Announcing HDP 2.1 Tech Preview Component: Apache Spark

Lighting Up Machine Learning & Data Science

Spark-logo-192x100pxHadoop 2 and its YARN-based architecture has increased the interest in new engines to be run on Hadoop and one such workload is in-memory computing for machine learning and data science use cases. Apache Spark has emerged as an attractive option for this type of processing and today, we announce availability of our HDP 2.1 Tech Preview Component of Apache Spark.  This is a key addition to the platform and brings another workload supported by YARN on HDP.

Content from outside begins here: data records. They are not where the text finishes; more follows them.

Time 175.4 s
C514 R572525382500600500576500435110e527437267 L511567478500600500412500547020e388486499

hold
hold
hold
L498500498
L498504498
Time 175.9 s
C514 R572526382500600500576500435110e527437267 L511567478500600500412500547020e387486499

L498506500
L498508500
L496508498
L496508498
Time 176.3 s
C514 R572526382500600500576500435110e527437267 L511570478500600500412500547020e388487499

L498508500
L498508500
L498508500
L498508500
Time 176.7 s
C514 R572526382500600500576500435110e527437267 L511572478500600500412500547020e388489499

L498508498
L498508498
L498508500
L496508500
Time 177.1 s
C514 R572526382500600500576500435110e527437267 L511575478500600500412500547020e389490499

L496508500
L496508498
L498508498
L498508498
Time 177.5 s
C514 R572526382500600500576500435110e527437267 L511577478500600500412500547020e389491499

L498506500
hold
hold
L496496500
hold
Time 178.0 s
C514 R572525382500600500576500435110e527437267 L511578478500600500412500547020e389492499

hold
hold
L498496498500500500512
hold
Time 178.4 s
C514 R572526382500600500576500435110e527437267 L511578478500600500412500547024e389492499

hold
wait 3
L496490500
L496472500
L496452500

There has been a marked increase in interest among data scientists and enthusiasts for Apache Spark as they explore new ways to perform their very unique yet complex task in Hadoop. Our customers are investigating this technology as Spark allows key resources to effectively and simply implement iterative algorithms for advanced analytics such as clustering and classification of datasets.  It provides three key value points to developers,

  • in-memory compute for iterative workloads,
  • a simplified programming model in Scala,
  • and machine learning libraries to simply programming.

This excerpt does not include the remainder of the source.